What is it
Command Query Responsibility Segregation (and Martin Fowler) or CQRS is a variation on the Command–query separation princple or CQS in short. CQS states that every method should be either an action or a query, but not both. It is a separation of responsibility where you clearly divide methods that change state from methods that report on state. CQRS is different in that it specializes in separating actions from queries for data CRUD manipulation specifically.
CQRS is an application architecture pattern or principle that is very simple in essence: split your read and write application paths.
Take a REST service for example, traditionally, you call the REST service, services goes to business layer, next integration layer and then all the way back again: synchronously the same path back. It also applies to asynchronous messaging systems such as JMS, because the application reading from a queue or topic and posting back a reply might still handle the business logic and persistence integration in a synchronous fashion using a single path.
With CQRS, the model is split up. In case of REST, there would be at least two services now: one for performing the action and one for performing the query of the result (unless you create some sort of synchronous read/writing blocking facade in front of the CQRS interface).
Why would you need it
Why would you go out of your way to split that up? To quote Microsoft’s excellent article on the subject:
The most common business benefits that you might gain from applying the CQRS pattern are enhanced scalability, the simplification of a complex aspect of your domain, increased flexibility of your solution, and greater adaptability to changing business requirements.
Because you separate these concerns, it becomes easier to maintain and understand and you can scale these concerns separately as well.
When to use it
Although we have outlined some of the reasons why you might decide to apply the CQRS pattern to some of the bounded contexts in your system, it is helpful to have some rules of thumb to help identify the bounded contexts that might benefit from applying the CQRS pattern.
In general, applying the CQRS pattern may provide the most value in those bounded contexts that are collaborative, complex, include ever-changing business rules, and deliver a significant competitive advantage to the business. Analyzing the business requirements, building a useful model, expressing it in code, and implementing it using the CQRS pattern for such a bounded context all take time and cost money. You should expect this investment to pay dividends in the medium to long term. It is probably not worth making this investment if you don’t expect to see returns such as increased adaptability and flexibility in the system, or reduced maintenance costs.
So you may have a complex domain model that is easier to understand if you separate read / write concerns. Or if you expect a lot of read / writes and you want to be more flexible in scaling these.

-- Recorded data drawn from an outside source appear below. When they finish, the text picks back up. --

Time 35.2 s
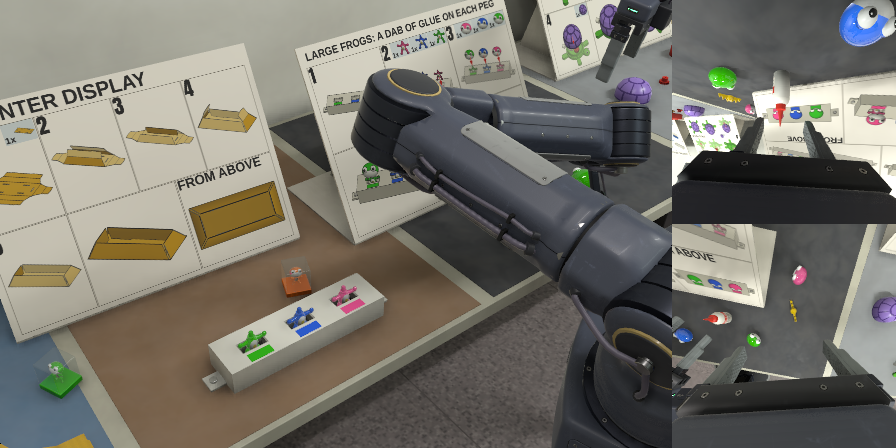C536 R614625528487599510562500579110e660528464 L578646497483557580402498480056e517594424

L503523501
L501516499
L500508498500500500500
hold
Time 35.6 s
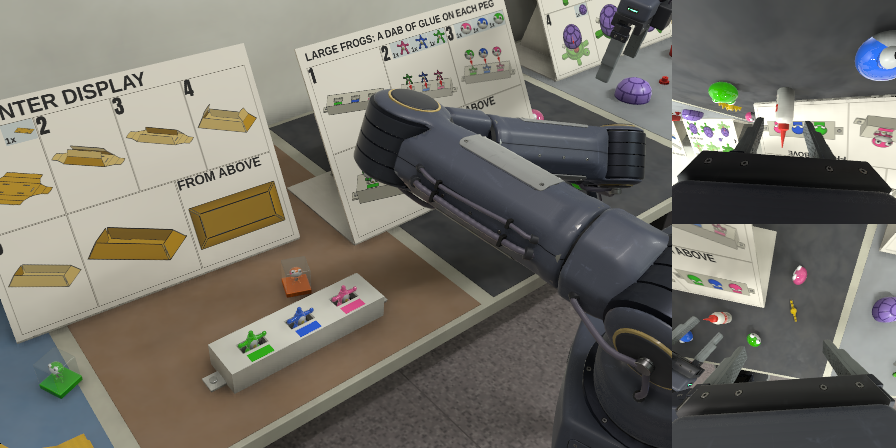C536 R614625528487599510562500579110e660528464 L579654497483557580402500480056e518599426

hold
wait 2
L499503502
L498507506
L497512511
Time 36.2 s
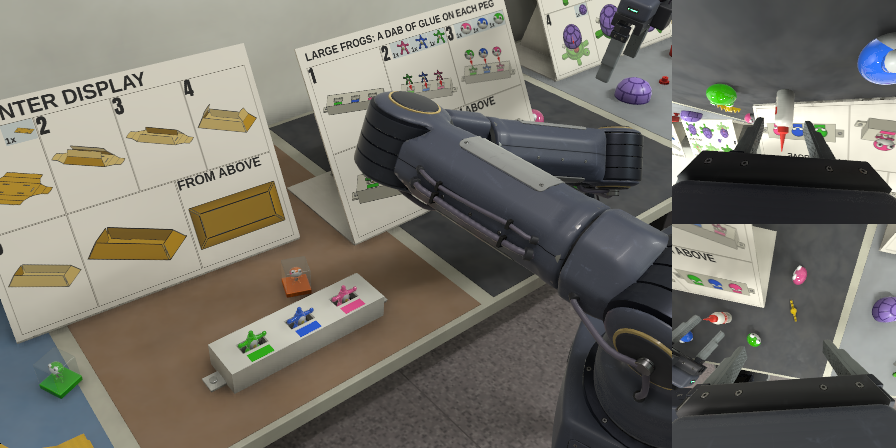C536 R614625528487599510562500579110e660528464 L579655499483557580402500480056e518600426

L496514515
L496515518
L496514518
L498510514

Martin Fowler posts a warning though:
Despite these benefits, you should be very cautious about using CQRS. Many information systems fit well with the notion of an information base that is updated in the same way that it’s read, adding CQRS to such a system can add significant complexity. I’ve certainly seen cases where it’s made a significant drag on productivity, adding an unwarranted amount of risk to the project, even in the hands of a capable team. So while CQRS is a pattern that’s good to have in the toolbox, beware that it is difficult to use well and you can easily chop off important bits if you mishandle it.
CQRS adds complexity to your application, but it removes a lot of complexity in the right situation.

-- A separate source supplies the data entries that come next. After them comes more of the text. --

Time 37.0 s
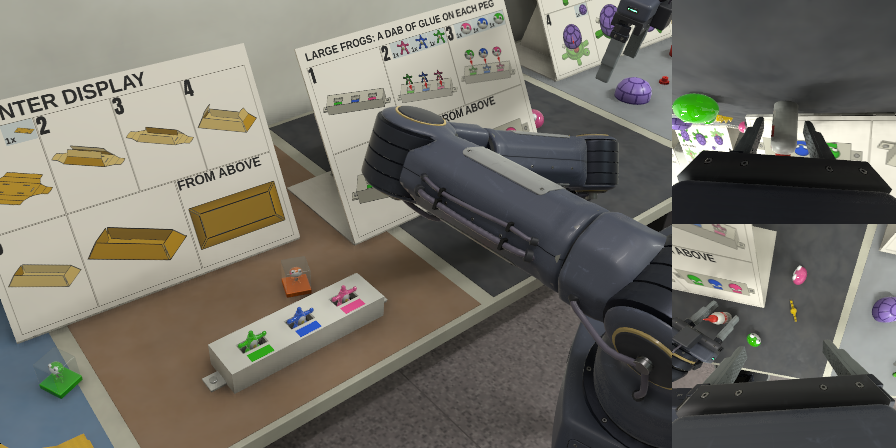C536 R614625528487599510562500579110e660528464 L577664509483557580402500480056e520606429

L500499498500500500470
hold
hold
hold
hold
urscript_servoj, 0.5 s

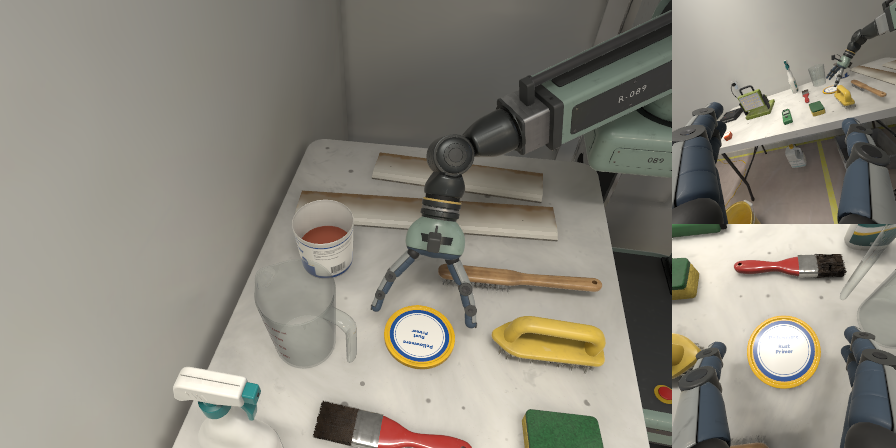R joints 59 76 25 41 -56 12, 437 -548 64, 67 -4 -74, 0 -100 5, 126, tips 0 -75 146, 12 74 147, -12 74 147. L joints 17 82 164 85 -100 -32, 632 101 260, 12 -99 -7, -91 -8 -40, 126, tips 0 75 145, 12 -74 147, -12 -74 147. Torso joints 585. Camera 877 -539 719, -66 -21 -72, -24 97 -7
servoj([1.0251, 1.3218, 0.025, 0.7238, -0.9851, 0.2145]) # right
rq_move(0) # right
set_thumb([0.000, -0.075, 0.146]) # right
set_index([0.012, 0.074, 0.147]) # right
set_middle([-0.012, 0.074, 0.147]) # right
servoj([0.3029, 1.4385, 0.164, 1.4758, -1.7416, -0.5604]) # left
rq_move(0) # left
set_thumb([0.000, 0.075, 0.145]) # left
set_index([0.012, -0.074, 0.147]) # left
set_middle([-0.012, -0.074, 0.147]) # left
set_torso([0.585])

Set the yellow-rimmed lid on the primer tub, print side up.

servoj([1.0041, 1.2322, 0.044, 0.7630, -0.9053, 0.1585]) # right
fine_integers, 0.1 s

Microsoft’s article quote some concerns as well:
Although you can list a number of clear benefits to adopting the CQRS pattern in specific scenarios, you may find it difficult in practice to convince your stakeholders that these benefits warrant the additional complexity of the solution.
“In my experience, the most important disadvantage of using CQRS/event sourcing and DDD is the fear of change. This model is different from the well-known three-tier layered architecture that many of our stakeholders are accustomed to.”
—Paweł Wilkosz (Customer Advisory Council)
“The learning curve of developer teams is steep. Developers usually think in terms of relational database development. From my experience, the lack of business, and therefore domain rules and specifications, became the biggest hurdle.”
—José Miguel Torres (Customer Advisory Council)
Adopting the CQRS pattern helps you to focus on the business and build task-oriented UIs.
Things to watch out for
A couple of problems arise from this pattern:
Synchronous read + write behavior becomes complex
If need to perform an action and read back the result, then you end up working around the pattern to make ends meet… literally. In this case you need a blocking mechanism that initiates the action while asynchronously waits for the result to come in to report back. The real solution is to provide a published interface that doesn’t return data from actions. CQRS system is a natural fit in an EDA landscape.
As reading and writing to a system using CQRS becomes an asynchronous process, the problem of stale data arises. Some sort of synchronizing behavior should be present to keep up with the ever changing state of a CQRS system. Be it a blocking write/read mechanism, pulling or a batch job.